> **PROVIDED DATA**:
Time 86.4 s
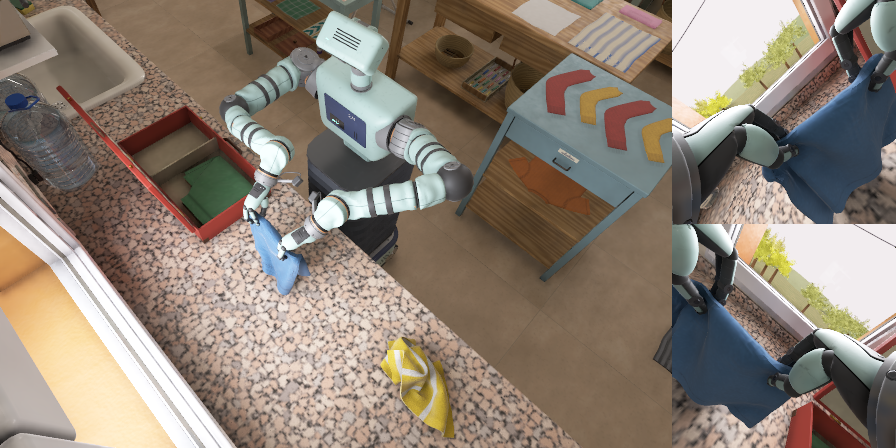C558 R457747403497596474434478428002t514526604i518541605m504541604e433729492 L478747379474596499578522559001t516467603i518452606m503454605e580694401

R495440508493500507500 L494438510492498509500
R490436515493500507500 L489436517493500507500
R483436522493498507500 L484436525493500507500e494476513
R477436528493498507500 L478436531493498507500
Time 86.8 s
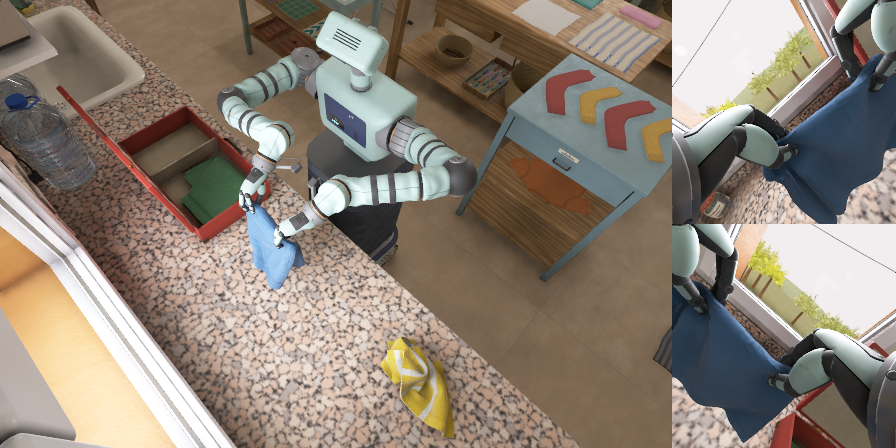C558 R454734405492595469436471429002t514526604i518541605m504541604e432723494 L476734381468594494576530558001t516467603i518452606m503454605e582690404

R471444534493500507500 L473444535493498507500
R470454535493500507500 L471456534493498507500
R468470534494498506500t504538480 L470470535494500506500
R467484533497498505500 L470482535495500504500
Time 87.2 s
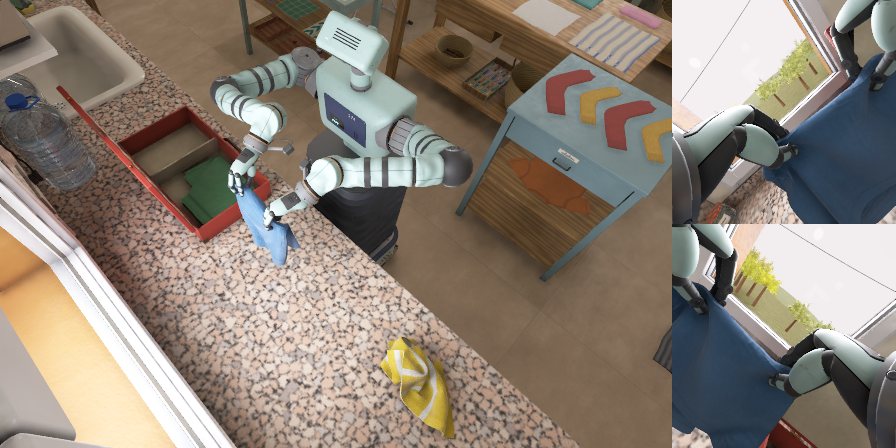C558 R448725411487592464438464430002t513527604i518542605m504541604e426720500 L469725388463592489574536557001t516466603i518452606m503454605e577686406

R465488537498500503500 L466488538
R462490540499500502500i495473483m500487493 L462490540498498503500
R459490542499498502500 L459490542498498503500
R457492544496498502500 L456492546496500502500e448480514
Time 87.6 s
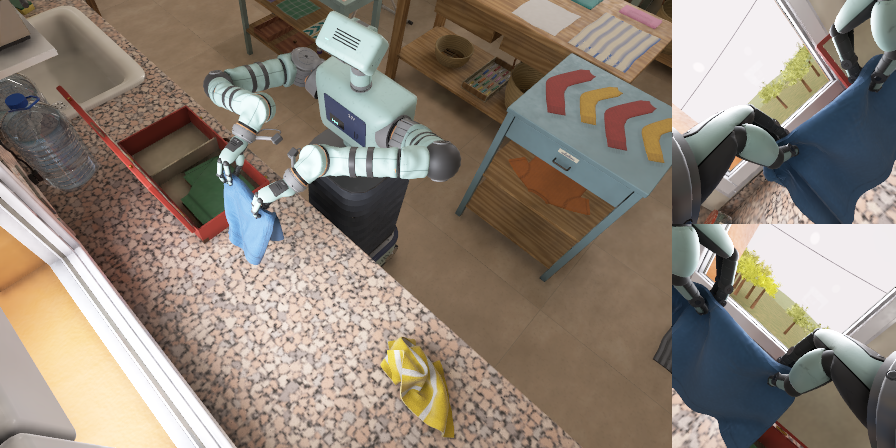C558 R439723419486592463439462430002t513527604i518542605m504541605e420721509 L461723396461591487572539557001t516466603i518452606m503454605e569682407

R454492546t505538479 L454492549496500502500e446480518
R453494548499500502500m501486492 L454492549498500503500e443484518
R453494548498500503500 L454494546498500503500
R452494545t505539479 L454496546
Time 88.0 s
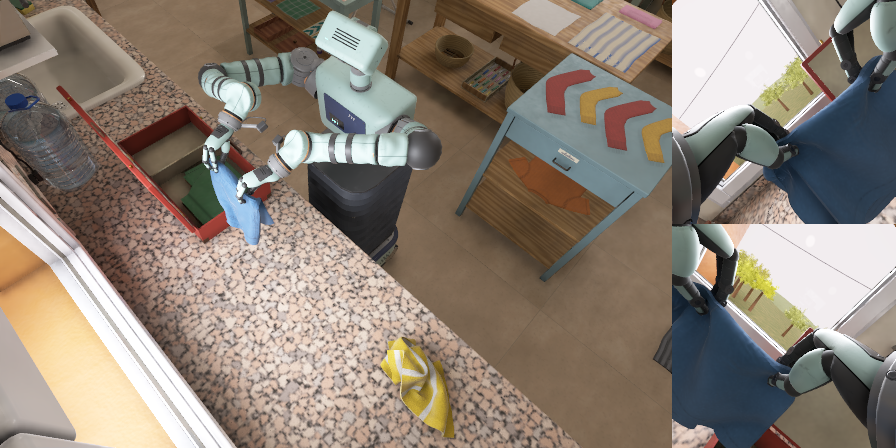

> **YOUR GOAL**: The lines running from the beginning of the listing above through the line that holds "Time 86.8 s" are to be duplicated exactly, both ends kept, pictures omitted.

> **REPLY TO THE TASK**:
Time 86.4 s
C558 R457747403497596474434478428002t514526604i518541605m504541604e433729492 L478747379474596499578522559001t516467603i518452606m503454605e580694401

R495440508493500507500 L494438510492498509500
R490436515493500507500 L489436517493500507500
R483436522493498507500 L484436525493500507500e494476513
R477436528493498507500 L478436531493498507500
Time 86.8 s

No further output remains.